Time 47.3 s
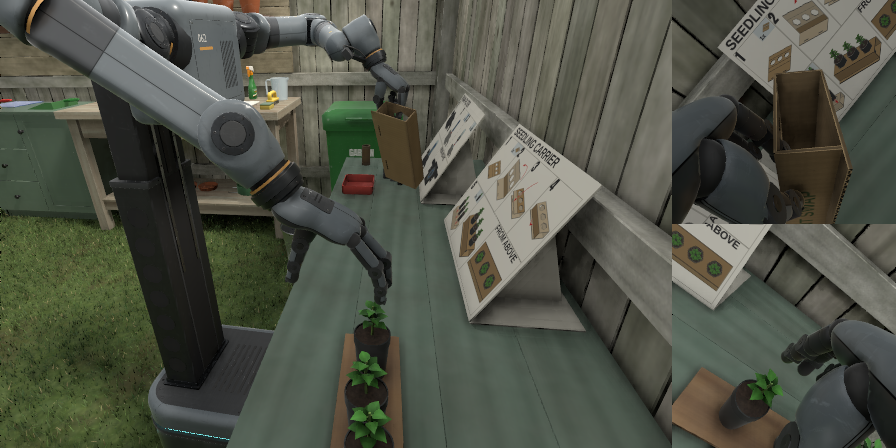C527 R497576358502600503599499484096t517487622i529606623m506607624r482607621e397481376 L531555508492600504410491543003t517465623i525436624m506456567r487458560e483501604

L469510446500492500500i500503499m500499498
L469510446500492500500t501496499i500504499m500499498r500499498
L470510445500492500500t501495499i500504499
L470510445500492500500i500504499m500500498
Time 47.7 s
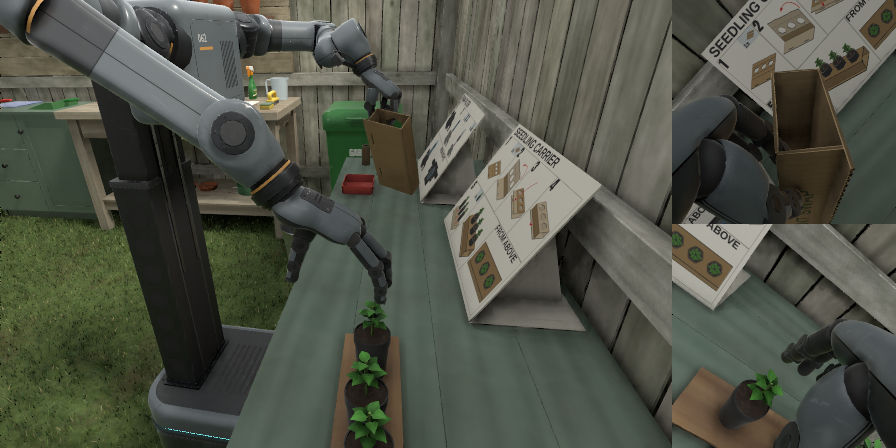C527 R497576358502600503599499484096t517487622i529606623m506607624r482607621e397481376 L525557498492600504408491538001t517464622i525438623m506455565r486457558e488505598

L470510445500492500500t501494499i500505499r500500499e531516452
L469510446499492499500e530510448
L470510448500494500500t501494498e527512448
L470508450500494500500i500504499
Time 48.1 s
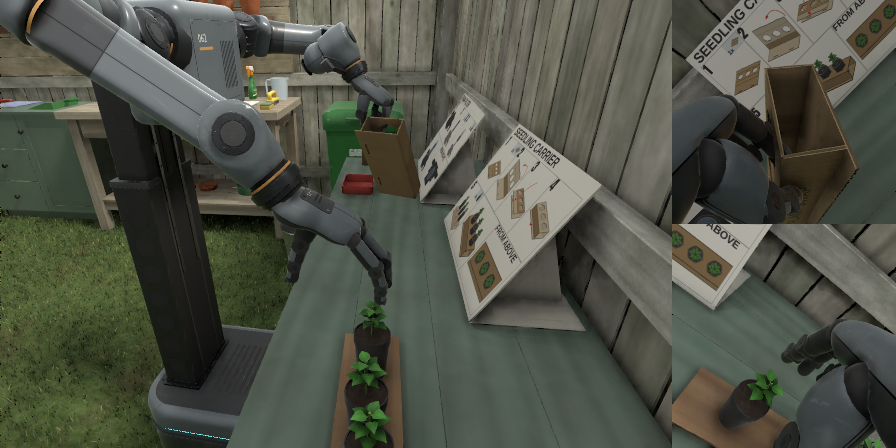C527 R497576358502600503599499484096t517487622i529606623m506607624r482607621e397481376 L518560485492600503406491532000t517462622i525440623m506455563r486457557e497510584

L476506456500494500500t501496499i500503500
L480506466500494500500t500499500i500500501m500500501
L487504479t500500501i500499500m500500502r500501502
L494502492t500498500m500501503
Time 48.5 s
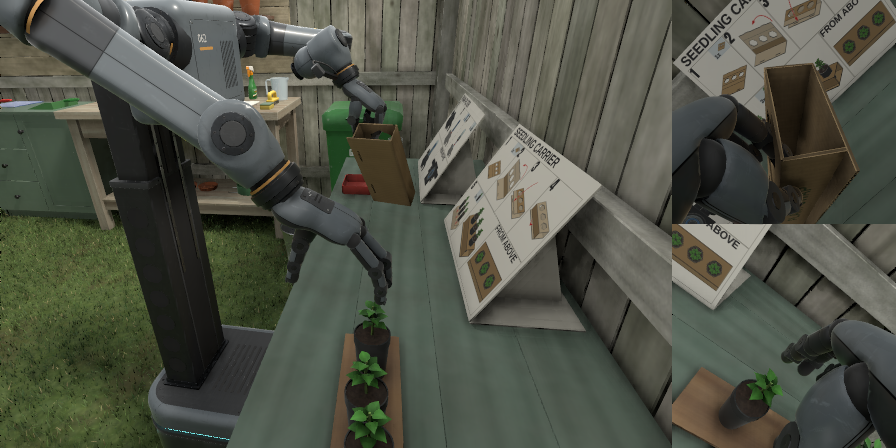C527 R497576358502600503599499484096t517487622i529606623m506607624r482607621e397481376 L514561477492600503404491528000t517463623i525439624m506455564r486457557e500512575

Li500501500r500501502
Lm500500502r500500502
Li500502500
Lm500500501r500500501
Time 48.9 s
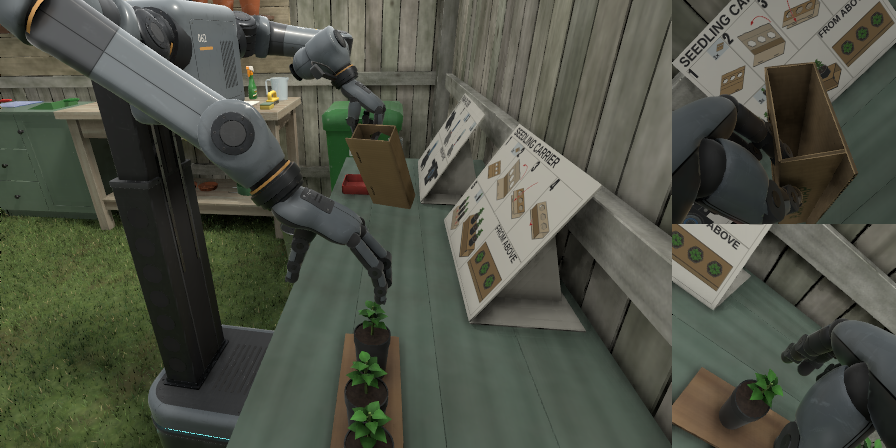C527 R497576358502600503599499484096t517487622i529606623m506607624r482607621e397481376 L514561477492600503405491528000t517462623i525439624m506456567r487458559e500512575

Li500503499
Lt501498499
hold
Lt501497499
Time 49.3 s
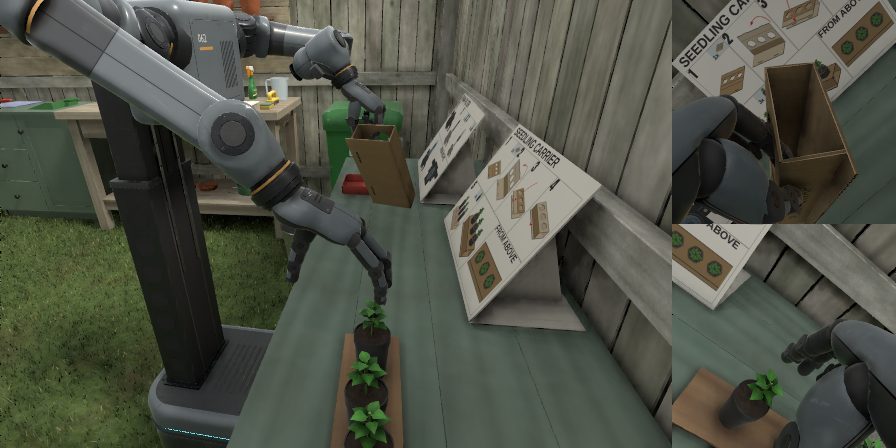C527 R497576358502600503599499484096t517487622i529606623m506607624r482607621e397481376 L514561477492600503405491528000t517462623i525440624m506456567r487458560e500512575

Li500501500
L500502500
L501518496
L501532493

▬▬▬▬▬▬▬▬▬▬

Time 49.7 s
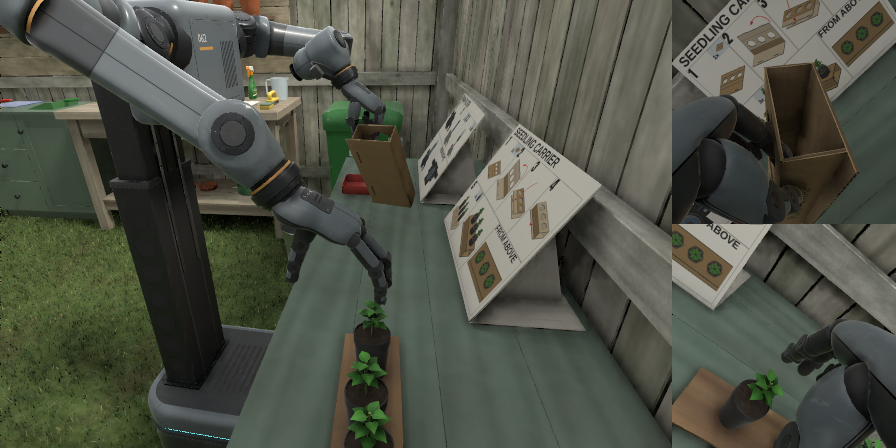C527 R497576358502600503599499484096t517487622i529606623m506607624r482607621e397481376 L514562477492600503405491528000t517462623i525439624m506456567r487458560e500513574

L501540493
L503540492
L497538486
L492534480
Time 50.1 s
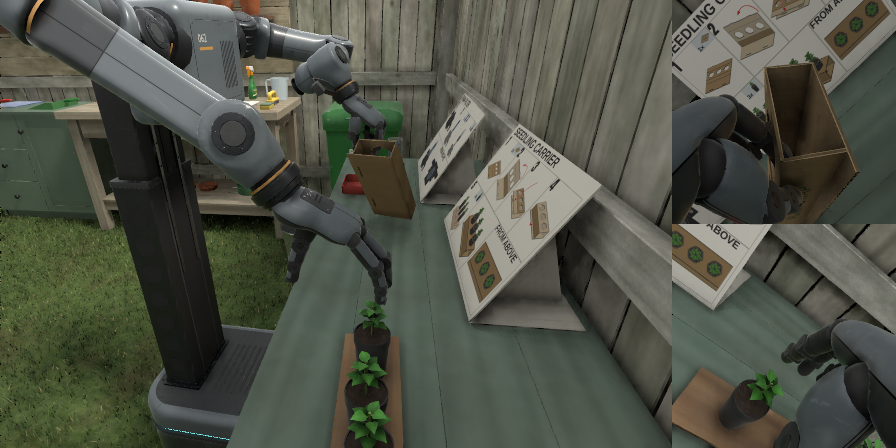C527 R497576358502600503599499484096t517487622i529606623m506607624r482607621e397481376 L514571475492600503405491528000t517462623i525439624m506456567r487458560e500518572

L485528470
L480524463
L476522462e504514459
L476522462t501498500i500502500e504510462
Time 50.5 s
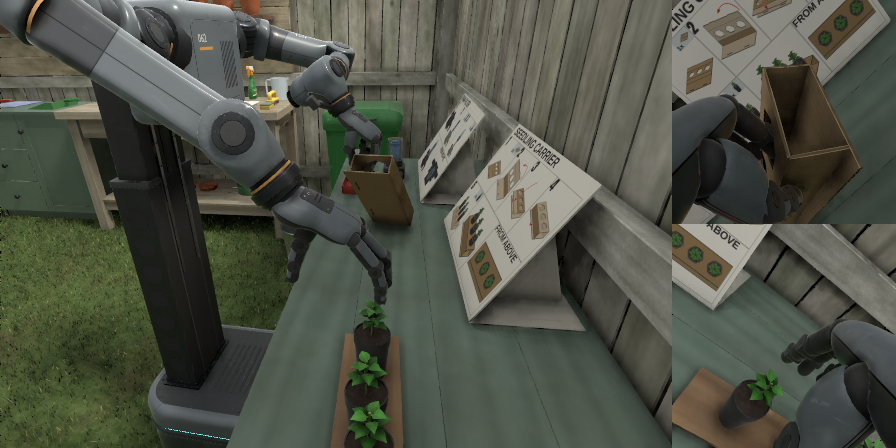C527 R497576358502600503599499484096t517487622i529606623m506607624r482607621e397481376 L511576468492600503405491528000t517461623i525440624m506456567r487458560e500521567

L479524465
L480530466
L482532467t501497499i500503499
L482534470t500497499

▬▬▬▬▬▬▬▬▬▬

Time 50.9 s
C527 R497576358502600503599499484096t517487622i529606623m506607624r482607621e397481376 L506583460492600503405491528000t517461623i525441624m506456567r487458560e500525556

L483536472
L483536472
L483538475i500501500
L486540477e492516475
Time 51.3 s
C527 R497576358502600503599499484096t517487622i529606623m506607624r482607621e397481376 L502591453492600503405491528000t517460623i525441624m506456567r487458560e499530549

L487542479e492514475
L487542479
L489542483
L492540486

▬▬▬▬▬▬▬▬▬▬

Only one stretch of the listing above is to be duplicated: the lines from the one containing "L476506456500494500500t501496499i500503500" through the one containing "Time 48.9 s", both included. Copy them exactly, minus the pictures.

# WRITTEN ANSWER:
L476506456500494500500t501496499i500503500
L480506466500494500500t500499500i500500501m500500501
L487504479t500500501i500499500m500500502r500501502
L494502492t500498500m500501503
Time 48.5 s
C527 R497576358502600503599499484096t517487622i529606623m506607624r482607621e397481376 L514561477492600503404491528000t517463623i525439624m506455564r486457557e500512575

Li500501500r500501502
Lm500500502r500500502
Li500502500
Lm500500501r500500501
Time 48.9 s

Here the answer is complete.